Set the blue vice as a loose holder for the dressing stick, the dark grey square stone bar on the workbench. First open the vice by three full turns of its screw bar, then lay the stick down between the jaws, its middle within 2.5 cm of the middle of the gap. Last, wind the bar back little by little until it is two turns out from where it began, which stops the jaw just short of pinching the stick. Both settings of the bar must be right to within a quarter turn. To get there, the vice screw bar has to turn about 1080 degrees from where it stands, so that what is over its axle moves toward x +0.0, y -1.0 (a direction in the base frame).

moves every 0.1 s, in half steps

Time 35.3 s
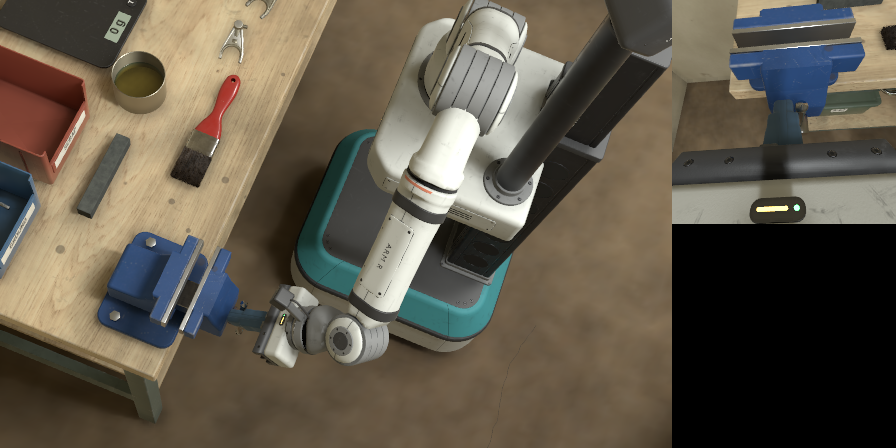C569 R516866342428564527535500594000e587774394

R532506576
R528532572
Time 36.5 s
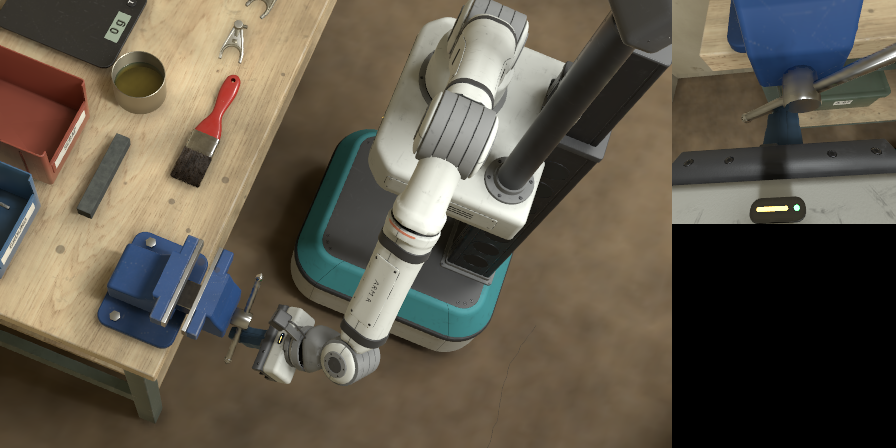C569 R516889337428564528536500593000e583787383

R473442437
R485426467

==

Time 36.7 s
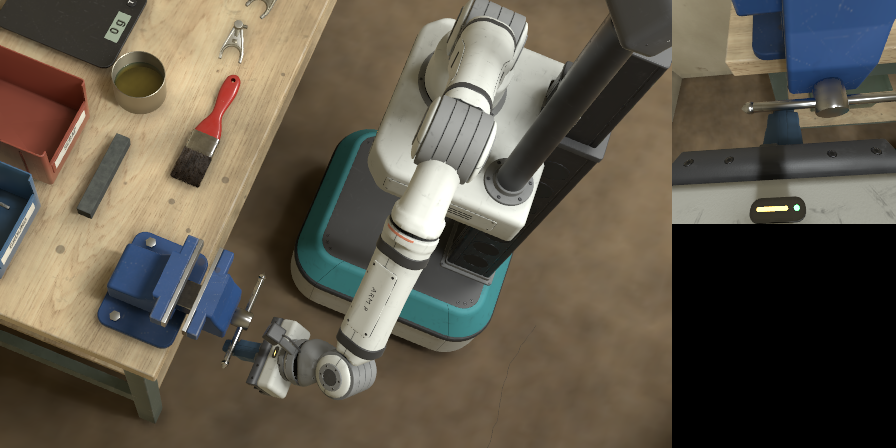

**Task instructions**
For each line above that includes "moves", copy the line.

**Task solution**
Set the blue vice as a loose holder for the dressing stick, the dark grey square stone bar on the workbench. First open the vice by three full turns of its screw bar, then lay the stick down between the jaws, its middle within 2.5 cm of the middle of the gap. Last, wind the bar back little by little until it is two turns out from where it began, which stops the jaw just short of pinching the stick. Both settings of the bar must be right to within a quarter turn. To get there, the vice screw bar has to turn about 1080 degrees from where it stands, so that what is over its axle moves toward x +0.0, y -1.0 (a direction in the base frame).
moves every 0.1 s, in half steps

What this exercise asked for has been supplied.